3. The following type of the solution of tasks "on a part" - on finding of fraction from number and number from fraction. At the solution of tasks of this kind it is necessary to remember two rules: 1. To find fraction from a certain number, it is necessary to increase this number by this fraction.2. To find all number on a preset value of its fraction, it is necessary to divide this value into fraction. On an example we will sort such tasks. Condition 3: To find value X if 3/5 parts of this number are equal to 30. Let's issue the decision in the form of the equation: According to the rule, imeem3/5X = 30X = 30:3/5X = 50.

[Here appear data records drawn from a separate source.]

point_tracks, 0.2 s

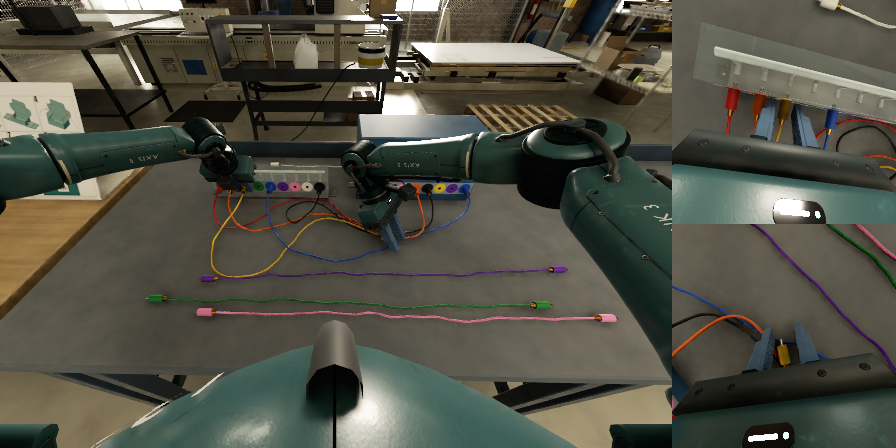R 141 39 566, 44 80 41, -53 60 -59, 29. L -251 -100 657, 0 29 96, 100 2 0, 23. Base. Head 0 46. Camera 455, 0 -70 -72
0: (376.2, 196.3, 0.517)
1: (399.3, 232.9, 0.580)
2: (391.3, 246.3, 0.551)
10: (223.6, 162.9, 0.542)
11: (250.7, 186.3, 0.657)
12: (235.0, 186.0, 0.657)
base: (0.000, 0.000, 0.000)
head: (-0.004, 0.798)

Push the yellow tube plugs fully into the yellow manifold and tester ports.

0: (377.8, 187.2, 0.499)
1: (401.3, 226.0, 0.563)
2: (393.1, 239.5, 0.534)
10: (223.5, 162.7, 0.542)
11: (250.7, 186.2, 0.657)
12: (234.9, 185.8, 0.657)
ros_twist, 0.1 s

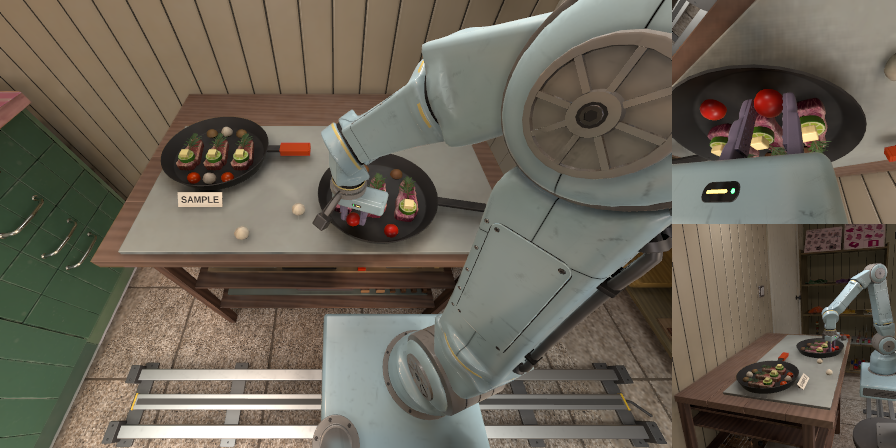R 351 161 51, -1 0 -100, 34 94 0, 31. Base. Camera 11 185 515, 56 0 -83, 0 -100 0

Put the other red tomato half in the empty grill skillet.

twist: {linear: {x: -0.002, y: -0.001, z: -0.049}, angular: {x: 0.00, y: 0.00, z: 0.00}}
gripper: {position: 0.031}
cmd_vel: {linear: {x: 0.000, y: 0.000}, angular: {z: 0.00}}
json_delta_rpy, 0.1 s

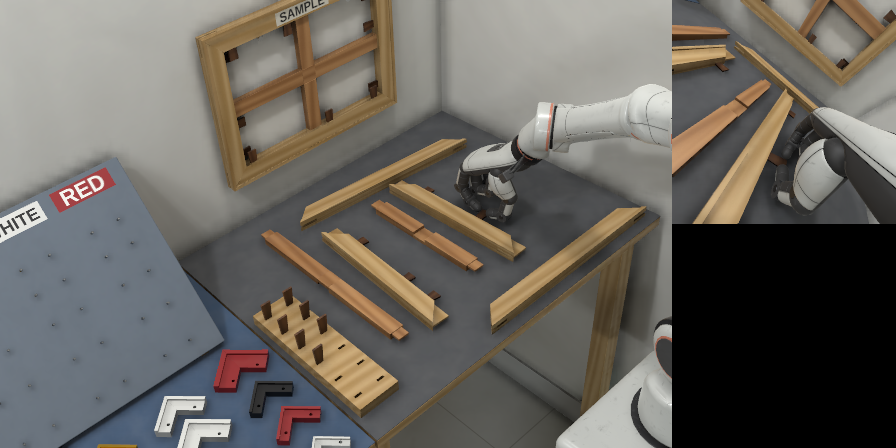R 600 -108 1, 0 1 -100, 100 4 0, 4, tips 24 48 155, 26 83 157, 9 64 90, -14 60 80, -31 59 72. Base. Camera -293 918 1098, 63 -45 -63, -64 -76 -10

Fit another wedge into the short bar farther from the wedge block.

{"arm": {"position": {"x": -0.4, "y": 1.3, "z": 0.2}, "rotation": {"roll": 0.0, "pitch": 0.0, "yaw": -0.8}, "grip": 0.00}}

4. Condition 4: To find the area of a kitchen garden if it is known what was dug up by 0.7 all kitchen gardens, and it was necessary to dig up 5400 sq.m? Decision: Let's take all kitchen garden for unit (1). Then, 1). 1 – 0.7 = 0.3 - not dug up part of a kitchen garden; 2). 5400:0.3 = 18000 (sq.m) – the area of all kitchen garden. Answer: 18000 sq.m. Let's review one more example. Condition 5: The traveler was in way 3 days. In the first day it proshel1/4 a part of a way, in the second – 5/9 the remained ways, in the last day it passed the remained 16 km. It is necessary to find all way of the traveler. Decision: Let's take all way for X (km). Then, in the first day it passed 1 / 4X (km), in the second – 5/9 (X – 1/4X) = 5/9*3/4X = 5/12X. Knowing that in the third day it passed 16 km: 1/4X + 5/12 + 16=X1/4X+5/12-X = - 16-1/3X = - 16X =-16 :(-1/3)X =48otvet: All way of the traveler is equal to 48 km.

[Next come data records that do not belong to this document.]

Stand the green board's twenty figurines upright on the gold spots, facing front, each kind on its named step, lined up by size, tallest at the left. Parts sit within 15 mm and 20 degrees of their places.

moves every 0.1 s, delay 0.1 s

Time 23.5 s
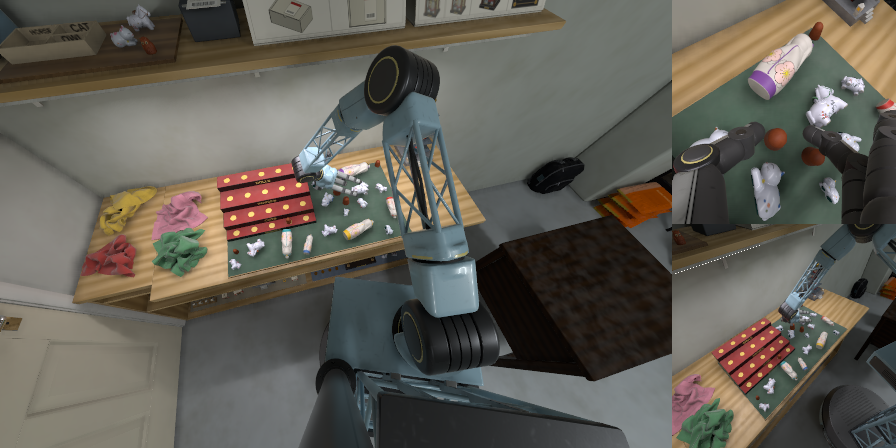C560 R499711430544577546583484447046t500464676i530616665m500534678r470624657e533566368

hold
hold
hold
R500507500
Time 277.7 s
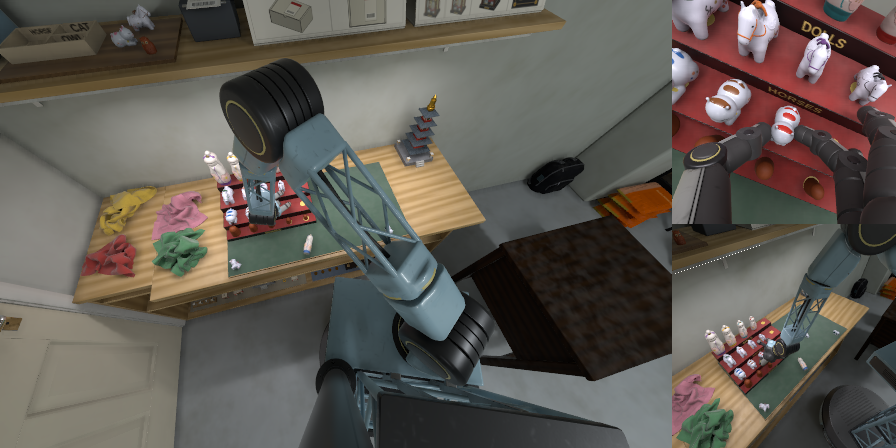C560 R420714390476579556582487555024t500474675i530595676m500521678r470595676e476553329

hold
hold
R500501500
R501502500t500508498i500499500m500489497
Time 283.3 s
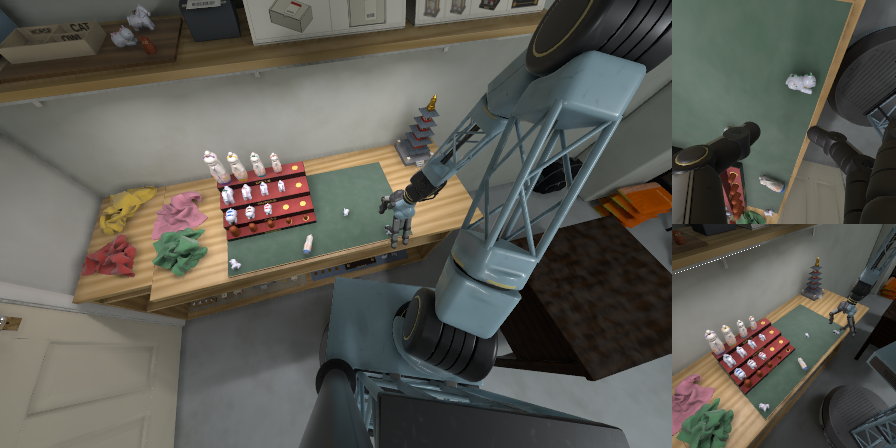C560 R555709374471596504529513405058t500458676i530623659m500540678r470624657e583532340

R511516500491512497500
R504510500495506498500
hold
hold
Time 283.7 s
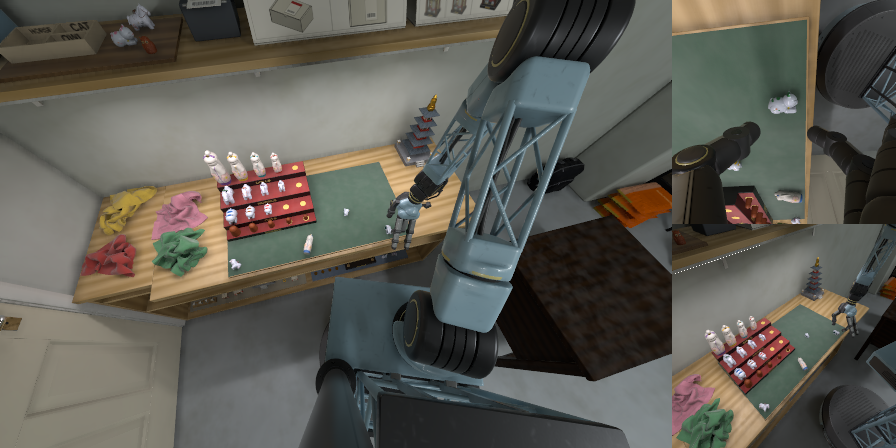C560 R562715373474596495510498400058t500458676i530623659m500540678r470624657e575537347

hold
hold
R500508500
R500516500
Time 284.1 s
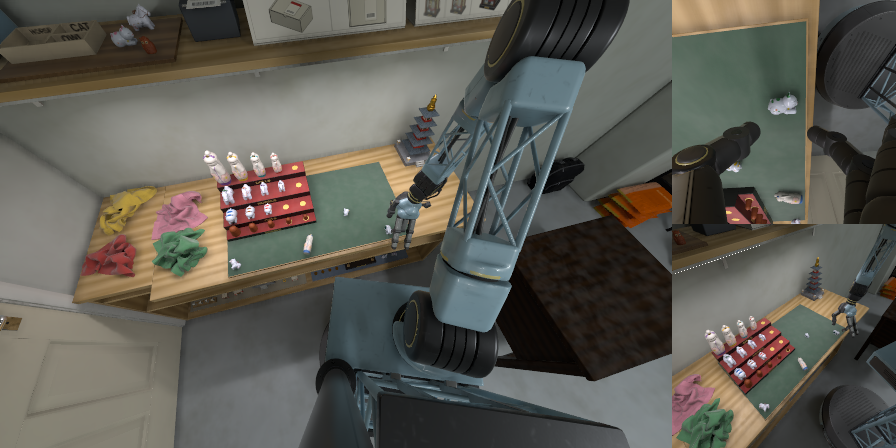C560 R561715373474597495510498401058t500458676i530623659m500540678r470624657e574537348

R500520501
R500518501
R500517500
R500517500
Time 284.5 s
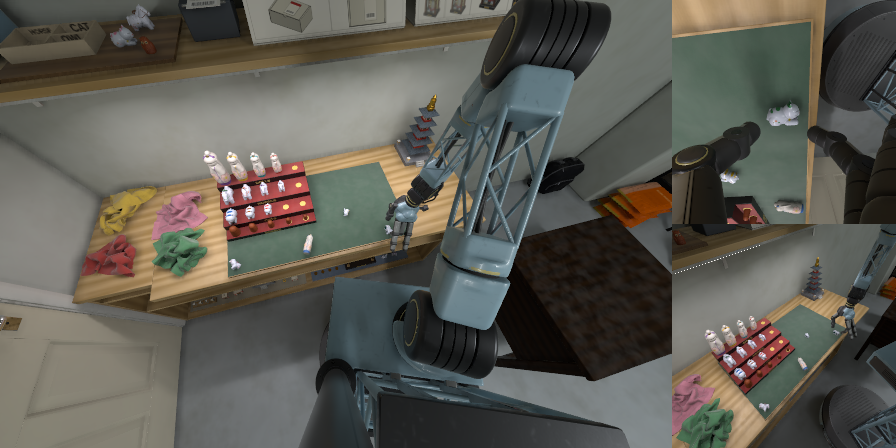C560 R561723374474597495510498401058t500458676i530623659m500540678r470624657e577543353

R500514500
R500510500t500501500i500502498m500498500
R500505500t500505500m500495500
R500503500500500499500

5. Condition 6: Bought 60 buckets, and 5-liter it was twice more, than 10-liter. How many parts are the share of buckets of 5 liters, of buckets of 10 liters, of all buckets? How many did buy 5-liter and 10-liter buckets? Let buckets 10-liter make 1 part, then 5-liter make 2 part.1) 1 + 2 = 3 (parts) — it is the share of all buckets; 2) 60:3 = 20 (buckets.) — it is the share of 1 part; 3) 20 · 2 = 40 (buckets) — are the share of 2 parts (5 liter buckets).

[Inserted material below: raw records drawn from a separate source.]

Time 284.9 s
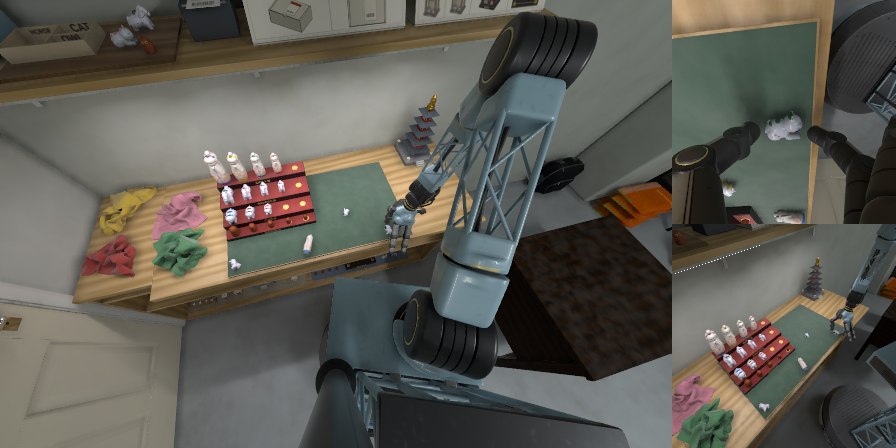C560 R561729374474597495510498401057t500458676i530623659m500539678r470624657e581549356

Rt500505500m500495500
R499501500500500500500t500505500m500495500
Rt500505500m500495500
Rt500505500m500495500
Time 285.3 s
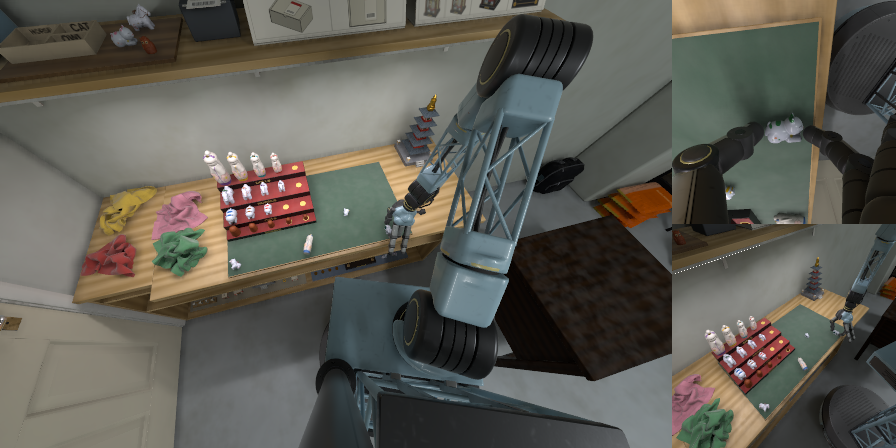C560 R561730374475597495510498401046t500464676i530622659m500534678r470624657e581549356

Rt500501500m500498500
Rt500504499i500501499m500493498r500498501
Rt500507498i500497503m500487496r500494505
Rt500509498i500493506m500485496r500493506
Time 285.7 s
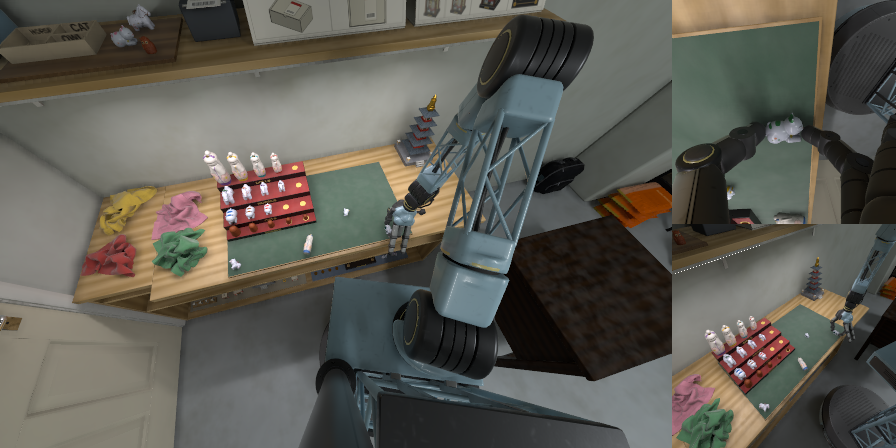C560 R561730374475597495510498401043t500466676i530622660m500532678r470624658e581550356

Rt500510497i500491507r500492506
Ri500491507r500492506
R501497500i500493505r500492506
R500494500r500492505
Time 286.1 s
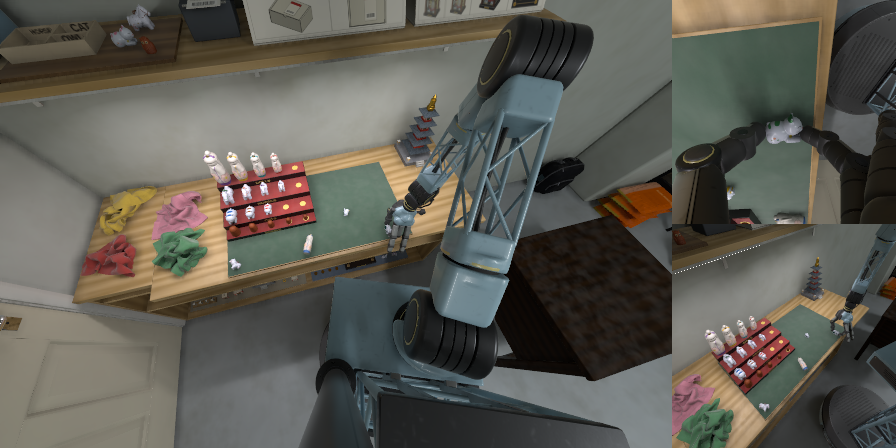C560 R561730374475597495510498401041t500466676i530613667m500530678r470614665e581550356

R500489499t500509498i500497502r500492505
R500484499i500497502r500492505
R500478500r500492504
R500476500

6. Condition 7: Spent for doing homework (algebra, physics and geometry) of Rohm 90 minutes. It spent 3/4 those for physics time that spent for algebra, and on geometry is 10 min. less, than on physics. What is the time Roma spent for each subject separately. Decision: Let x (min.) it spent for algebra. Then 3/4kh (min.) left on physics, and for geometry it is spent (3/4kh – 10) minutes. Knowing that it spent for all lessons 90 minutes, we will work out and we will solve the equation: X +3/4kh +3/4kh-10=905/2kh = 100X=100:5/2X=40 (min.) – left on algebra; 3/4*40=30 (min.) - on physics; 30-10=20 (min.) - on geometry. Answer: 40 min., 30 min., 20 min.